I mean, there is a lot of weapons information that's really hard to find. I've certainly had problems trying to find it, even though you'd think it's the kind of thing somebody would make a site about. Some of it, though, is easy to find, like bows vs. crossbows, or rapiers being mostly for thrusting attacks.
(no subject)
Date: 2009-03-03 09:18 pm (UTC)No, but in PC arrows would probably have penetrated, at least from a distance -- arrows used to punch through plate mail all the time. (Well. Um, there's some stuff about physics in here, but I'm a liberal arts major, whatever.)
Bows v. crossbows. *growls* Oh, the research I have had to do for that. At least with sci fi you can just make stuff up.
(no subject)
Date: 2009-03-03 09:35 pm (UTC)Unless you're doing hard sci-fi, which is...very research-intensive. And at least during my recent spate of writing (the one which takes place *after* seventh or eighth grade, when my muse died for a few years), I keep wanting to explore psychologically and sociologically, which means it has to be *logical* in that fuzzy logic kind of way. Not research per se, but I still can't make stuff up.
(no subject)
Date: 2009-03-03 10:55 pm (UTC)See, my senior project novel was military sci-fi; I could make up the sci-fi aspects, but the military ones I had to research, especially because it was the U.S. military. And since my MC was military, I could handwave the science stuff under the assumption that he probably didn't give a damn.
(no subject)
Date: 2009-03-04 02:53 am (UTC)Characters who don't give a damn are the greatest boon to an author ever, except possibly unreliable narrators. Research about the military killed one of my stories, because my character decided to get a Ph.D. and then become an air force officer. Only problem is, ROTC and the Academy are the only ways I know about for becoming officers, and neither works for the story. Probably for the best, though, since all of my knowledge of the military comes from watching the Stargates, which isn't the best resource for writing military.

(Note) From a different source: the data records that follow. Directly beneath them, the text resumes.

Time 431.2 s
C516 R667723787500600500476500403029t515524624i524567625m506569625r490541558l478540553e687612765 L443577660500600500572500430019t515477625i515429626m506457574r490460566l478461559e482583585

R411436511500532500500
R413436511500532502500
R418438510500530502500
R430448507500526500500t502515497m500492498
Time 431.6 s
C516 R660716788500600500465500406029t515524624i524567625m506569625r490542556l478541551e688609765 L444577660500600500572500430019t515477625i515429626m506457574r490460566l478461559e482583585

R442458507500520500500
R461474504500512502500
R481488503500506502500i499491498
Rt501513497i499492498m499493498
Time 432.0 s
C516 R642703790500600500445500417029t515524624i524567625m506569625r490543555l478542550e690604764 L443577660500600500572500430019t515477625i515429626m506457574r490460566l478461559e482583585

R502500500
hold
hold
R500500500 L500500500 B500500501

Whoo, back from the test! Which, fortunately, wasn't much I didn't already know. Hearing about the constitution always makes me want to work on that one story, though...yes, my head is full of ideas which are gestating and probably won't ever get written.
(no subject)
Date: 2009-03-04 03:00 am (UTC)The third way to become an Air Force officer is through Officer Training School (http://en.wikipedia.org/wiki/Officer_Training_School), which is about a fourteen week training program for college graduates, no prior experience necessary. (You can also go into OTS if you're already enlisted, but you have to have a college degree.)

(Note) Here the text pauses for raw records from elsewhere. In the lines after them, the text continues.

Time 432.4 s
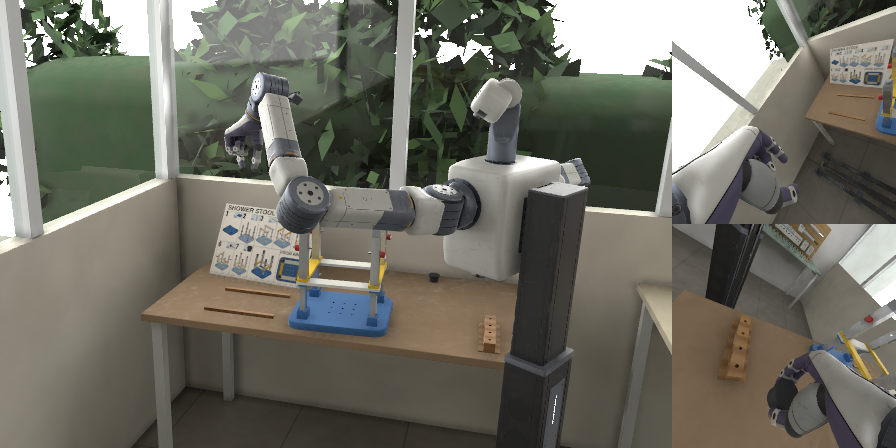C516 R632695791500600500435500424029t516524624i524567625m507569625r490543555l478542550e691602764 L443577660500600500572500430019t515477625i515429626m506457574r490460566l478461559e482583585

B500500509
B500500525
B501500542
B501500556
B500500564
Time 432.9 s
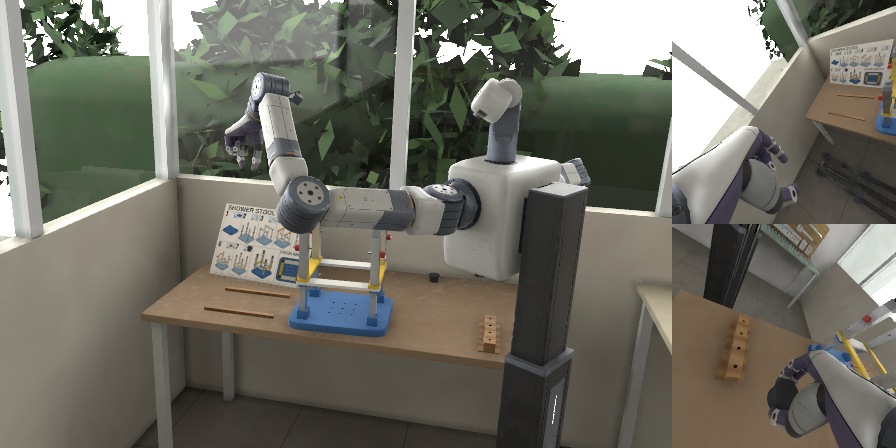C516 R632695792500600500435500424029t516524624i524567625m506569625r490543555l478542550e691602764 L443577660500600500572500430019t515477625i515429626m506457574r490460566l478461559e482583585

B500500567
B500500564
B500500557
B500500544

I was going to be AFROTC -- got the scholarship and everything -- but I kind of flaked out at the last minute, plus I got a medical disqualification for a condition which wasn't even relevent at the time. Plus, all that research -- my MC was Army Special Forces, but two more primary charaters were both Air Force pilots and two were scientists, one of whom was ex-Army.